In total, according to self-reported estimates of Qualisteam [13], almost 95% of Internet banks around the world are included here (3,107 websites - http://www.qualisteam.com).

The market for online banking applications (http://www.idc.com) is also developing and such applications are attractive for banks aiming to increase their profits through new clients (particularly remote clients). According to IDC, the sales volume of online banking applications in the USA amounted to $93 million in 1998. Growth of sales of this software up to $326 million was expected in 1999. Such strong growth of the online banking apps market can be explained by the ever increasing presence of the Internet in all spheres of life. This urges banks to start competing for clients in the open-for-all environment. Thus, increasing numbers of banks are offering Internet banking services to their clients (Glinskikh A., 2000).

As noted by Glinskikh [14], the development of Internet banking will go through three main stages. The first stage provides for client access to bank accounts and the ability to conduct operations by telephone or online. Interactive technologies such as online bill payment and personalized reminders of the client’s account status are used during the second stage. Personal finance management functions such as receiving credits, implementing secure trade transactions and formalizing insurance policies are offered at the third stage.

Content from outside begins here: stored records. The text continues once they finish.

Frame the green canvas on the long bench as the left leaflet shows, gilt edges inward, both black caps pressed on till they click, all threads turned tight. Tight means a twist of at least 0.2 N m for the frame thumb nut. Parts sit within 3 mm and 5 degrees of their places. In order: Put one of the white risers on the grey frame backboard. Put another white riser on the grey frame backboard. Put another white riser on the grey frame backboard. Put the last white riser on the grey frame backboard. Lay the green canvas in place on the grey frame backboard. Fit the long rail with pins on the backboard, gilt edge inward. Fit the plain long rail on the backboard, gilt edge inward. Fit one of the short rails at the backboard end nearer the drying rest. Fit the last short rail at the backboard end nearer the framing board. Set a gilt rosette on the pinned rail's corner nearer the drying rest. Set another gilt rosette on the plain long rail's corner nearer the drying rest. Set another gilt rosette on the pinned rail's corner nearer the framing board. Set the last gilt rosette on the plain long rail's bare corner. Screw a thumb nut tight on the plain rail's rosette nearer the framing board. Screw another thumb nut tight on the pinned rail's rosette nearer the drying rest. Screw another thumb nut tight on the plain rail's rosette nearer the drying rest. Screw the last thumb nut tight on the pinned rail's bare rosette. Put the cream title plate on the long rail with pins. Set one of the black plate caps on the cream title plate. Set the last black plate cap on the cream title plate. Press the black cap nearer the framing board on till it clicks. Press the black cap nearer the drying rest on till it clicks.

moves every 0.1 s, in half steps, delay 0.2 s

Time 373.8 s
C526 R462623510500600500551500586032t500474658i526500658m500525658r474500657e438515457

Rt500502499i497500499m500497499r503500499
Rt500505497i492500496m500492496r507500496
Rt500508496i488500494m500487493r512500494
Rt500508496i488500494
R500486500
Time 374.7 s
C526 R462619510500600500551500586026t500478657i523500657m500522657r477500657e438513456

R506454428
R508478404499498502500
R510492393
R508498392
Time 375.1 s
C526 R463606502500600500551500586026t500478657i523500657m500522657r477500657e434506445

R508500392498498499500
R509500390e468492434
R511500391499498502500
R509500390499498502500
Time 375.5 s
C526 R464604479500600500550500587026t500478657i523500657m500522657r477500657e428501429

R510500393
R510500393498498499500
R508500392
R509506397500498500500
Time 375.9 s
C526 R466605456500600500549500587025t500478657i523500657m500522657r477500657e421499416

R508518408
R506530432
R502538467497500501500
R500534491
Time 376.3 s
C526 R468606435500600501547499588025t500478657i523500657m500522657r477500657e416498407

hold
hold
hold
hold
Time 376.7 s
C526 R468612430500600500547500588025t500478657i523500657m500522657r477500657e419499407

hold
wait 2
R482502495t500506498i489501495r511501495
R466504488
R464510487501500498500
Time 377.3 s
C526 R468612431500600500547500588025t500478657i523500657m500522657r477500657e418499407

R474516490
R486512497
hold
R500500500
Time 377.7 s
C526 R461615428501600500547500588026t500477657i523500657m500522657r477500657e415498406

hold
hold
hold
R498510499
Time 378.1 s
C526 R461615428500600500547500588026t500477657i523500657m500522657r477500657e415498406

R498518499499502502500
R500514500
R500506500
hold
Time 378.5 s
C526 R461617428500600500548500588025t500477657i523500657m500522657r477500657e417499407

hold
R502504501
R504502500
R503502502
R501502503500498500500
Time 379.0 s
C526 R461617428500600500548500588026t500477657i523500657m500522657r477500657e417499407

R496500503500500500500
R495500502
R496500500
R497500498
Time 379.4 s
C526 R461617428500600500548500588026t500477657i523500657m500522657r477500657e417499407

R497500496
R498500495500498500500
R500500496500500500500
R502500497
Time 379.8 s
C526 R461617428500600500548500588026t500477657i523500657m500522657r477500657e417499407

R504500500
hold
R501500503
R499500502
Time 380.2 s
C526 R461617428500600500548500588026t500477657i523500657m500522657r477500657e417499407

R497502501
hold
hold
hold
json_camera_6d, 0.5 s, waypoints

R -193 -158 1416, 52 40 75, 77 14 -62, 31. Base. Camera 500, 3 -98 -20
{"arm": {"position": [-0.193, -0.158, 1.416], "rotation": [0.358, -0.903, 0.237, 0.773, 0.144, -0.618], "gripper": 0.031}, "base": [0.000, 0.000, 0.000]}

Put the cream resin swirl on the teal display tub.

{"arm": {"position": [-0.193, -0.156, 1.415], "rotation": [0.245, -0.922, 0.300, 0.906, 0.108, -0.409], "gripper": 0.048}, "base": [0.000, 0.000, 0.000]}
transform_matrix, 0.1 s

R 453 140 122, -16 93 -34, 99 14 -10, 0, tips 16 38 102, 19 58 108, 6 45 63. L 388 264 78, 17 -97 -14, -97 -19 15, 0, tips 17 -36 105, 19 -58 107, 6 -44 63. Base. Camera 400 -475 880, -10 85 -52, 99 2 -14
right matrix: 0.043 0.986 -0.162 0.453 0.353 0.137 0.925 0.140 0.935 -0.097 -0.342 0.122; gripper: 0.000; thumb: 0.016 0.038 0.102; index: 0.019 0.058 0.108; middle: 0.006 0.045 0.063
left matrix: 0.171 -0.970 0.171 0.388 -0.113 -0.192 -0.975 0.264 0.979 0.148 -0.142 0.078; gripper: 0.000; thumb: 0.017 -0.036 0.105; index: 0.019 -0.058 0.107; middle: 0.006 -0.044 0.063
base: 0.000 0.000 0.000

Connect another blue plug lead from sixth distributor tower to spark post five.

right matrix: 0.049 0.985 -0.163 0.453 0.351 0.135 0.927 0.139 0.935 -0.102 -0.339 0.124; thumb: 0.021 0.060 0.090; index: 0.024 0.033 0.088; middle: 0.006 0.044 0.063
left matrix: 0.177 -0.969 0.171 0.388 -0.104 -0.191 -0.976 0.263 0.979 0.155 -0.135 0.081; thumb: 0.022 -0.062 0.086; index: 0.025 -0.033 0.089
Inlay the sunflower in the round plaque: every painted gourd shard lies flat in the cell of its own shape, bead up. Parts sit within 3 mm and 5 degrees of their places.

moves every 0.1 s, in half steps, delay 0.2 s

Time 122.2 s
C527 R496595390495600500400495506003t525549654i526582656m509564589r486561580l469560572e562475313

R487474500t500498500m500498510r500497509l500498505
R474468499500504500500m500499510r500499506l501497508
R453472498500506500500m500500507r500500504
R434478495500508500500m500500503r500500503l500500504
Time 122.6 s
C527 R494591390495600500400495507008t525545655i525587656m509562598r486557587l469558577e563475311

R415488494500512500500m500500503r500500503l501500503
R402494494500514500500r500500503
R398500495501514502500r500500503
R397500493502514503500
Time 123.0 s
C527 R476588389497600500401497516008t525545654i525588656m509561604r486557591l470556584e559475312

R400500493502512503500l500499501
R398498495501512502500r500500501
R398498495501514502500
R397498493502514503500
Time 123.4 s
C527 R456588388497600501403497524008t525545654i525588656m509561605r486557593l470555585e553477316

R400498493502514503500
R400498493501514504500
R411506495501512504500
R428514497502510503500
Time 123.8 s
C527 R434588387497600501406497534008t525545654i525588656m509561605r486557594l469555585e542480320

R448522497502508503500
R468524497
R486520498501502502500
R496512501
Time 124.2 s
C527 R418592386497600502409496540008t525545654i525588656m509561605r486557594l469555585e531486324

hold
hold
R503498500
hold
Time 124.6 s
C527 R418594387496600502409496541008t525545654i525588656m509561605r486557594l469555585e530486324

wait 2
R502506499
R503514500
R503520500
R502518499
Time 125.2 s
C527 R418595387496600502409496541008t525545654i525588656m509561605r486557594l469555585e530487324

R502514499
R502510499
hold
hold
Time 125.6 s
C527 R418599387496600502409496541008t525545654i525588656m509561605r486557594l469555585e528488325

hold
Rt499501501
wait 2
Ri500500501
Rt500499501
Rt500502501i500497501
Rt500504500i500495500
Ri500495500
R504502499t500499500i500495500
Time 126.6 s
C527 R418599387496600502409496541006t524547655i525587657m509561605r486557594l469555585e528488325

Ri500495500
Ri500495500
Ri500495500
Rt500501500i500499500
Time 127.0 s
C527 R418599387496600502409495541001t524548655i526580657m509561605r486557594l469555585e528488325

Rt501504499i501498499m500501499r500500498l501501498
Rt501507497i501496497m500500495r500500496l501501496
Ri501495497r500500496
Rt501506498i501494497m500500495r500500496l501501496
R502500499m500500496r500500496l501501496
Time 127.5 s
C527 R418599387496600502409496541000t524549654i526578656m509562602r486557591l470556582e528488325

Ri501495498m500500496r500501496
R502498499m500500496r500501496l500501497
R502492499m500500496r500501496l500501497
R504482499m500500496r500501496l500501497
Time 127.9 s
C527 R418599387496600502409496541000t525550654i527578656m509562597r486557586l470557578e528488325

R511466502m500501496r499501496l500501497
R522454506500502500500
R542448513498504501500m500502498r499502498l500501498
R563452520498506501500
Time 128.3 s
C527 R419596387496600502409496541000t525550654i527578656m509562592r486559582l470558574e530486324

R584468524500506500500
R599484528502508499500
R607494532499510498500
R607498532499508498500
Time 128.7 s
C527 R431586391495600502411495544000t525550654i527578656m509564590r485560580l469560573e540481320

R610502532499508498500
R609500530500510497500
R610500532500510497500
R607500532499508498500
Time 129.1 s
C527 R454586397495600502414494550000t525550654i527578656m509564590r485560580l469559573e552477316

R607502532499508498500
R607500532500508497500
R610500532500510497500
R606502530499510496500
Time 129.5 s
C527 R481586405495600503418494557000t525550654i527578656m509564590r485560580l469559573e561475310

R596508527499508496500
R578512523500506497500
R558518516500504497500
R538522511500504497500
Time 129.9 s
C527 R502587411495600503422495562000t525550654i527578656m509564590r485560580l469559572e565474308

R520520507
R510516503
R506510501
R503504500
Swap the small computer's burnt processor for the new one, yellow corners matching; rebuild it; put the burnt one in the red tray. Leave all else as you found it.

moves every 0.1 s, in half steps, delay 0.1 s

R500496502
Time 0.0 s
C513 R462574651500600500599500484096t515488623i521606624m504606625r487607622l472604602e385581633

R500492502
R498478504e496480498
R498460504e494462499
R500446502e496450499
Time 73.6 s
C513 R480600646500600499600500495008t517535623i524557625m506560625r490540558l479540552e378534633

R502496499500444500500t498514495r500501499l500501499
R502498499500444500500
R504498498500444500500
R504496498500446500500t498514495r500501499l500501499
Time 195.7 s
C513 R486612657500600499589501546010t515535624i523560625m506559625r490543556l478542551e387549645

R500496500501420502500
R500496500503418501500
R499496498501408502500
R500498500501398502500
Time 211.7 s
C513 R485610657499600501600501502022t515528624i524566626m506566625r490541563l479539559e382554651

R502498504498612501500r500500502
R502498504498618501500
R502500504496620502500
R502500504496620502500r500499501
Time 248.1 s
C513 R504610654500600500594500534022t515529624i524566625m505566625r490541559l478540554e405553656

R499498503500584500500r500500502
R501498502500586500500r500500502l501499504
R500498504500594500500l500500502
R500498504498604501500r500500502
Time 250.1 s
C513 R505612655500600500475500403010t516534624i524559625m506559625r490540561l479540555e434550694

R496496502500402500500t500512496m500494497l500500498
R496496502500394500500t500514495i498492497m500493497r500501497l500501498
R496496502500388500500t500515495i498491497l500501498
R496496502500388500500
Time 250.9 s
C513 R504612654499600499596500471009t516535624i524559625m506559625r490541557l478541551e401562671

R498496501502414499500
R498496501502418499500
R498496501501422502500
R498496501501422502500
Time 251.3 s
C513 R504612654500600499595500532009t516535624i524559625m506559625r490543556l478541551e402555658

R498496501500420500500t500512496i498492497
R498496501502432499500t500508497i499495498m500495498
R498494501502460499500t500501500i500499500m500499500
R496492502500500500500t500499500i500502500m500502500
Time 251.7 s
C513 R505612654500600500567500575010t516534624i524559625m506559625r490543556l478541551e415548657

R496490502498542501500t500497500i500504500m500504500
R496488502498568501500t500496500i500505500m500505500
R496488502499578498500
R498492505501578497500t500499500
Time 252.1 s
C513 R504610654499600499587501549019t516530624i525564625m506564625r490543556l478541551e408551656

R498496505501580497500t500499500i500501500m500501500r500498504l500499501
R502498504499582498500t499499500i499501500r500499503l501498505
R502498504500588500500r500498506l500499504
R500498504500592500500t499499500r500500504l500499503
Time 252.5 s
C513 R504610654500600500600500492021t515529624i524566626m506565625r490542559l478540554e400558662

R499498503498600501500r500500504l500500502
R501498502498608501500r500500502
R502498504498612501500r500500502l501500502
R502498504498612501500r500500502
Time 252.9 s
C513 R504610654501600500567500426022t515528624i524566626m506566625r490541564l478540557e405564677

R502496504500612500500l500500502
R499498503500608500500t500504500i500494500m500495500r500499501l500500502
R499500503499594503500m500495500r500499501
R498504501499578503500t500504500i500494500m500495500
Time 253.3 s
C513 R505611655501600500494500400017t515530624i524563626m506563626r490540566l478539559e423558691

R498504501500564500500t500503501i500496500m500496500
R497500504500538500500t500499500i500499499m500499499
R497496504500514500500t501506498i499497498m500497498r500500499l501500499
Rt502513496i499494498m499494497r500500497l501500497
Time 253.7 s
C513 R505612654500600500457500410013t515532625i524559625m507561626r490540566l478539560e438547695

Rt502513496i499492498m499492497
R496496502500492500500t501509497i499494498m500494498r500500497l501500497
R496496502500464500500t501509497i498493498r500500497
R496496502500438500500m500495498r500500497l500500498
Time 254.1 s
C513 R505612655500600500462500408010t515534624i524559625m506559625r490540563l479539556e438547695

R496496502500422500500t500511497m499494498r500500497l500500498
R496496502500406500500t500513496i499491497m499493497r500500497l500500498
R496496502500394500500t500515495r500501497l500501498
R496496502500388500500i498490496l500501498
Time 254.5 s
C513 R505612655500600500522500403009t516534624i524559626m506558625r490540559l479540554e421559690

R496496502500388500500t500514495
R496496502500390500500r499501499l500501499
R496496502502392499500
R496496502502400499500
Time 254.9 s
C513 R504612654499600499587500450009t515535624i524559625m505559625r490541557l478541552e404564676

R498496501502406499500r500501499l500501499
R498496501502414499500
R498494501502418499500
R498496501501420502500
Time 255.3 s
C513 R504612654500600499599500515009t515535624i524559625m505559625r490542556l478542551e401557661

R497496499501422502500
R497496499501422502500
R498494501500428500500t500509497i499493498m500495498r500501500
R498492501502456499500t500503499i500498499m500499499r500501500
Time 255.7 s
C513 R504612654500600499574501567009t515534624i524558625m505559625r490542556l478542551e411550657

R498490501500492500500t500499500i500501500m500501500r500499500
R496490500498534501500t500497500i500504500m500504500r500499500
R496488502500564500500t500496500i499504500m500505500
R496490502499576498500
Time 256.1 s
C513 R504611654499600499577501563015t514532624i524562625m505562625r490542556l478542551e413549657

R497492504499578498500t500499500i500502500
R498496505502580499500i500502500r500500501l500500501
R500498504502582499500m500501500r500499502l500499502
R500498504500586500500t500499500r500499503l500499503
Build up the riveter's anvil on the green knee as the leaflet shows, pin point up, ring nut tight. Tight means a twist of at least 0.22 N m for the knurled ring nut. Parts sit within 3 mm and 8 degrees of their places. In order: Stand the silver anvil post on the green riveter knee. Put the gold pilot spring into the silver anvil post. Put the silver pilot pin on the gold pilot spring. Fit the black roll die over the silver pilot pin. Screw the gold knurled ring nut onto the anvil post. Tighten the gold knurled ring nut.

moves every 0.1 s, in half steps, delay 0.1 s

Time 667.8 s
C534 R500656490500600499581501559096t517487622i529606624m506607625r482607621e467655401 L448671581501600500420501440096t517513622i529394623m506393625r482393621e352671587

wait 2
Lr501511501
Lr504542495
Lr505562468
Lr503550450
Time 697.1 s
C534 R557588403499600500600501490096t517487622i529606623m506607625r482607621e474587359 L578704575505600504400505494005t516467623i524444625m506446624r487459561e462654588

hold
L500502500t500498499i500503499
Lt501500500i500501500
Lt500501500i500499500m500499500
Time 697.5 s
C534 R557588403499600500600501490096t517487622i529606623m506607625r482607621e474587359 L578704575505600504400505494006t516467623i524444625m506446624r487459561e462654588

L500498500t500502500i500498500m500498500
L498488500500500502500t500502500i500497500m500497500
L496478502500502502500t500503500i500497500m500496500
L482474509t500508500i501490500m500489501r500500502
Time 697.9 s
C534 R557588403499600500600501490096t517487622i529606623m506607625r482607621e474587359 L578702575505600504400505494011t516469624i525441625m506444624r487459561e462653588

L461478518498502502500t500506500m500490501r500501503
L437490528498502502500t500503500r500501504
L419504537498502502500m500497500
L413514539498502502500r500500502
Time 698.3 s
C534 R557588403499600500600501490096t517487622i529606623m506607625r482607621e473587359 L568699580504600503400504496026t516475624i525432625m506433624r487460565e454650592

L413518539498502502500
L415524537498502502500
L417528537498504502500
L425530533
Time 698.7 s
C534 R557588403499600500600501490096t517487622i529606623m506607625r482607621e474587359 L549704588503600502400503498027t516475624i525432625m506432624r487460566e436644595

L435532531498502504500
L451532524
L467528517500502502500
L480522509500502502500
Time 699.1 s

Solonin B. specifies that the provision of services by banks through remote management of accounts via the Internet shall be referred to as online banking – Internet banking [15].

Internet banking described by Petrov S. as a prototype of an online bank, i.e. a new interactive technology that allows clients to be served without their physical presence [16].

In fact, Internet banking is a logical extension of such forms of remote banking as PC banking (using a personal computer to access an account via a modem connection with the banking network), telephone banking (servicing of accounts via telephone) and video banking (interactive communication between client and bank personnel).

The above types of banking are combined under the term “electronic banking services”. This is the most commonly used term in the literature and it characterizes all forms of access to the relevant banking services (Birkelbach, 1998). Electronic banking services is understood as being a collection of technological procedures and contractual conditions ensuring implementation of bank operations and other transactions by electronic means (Litvinenko A., 2000).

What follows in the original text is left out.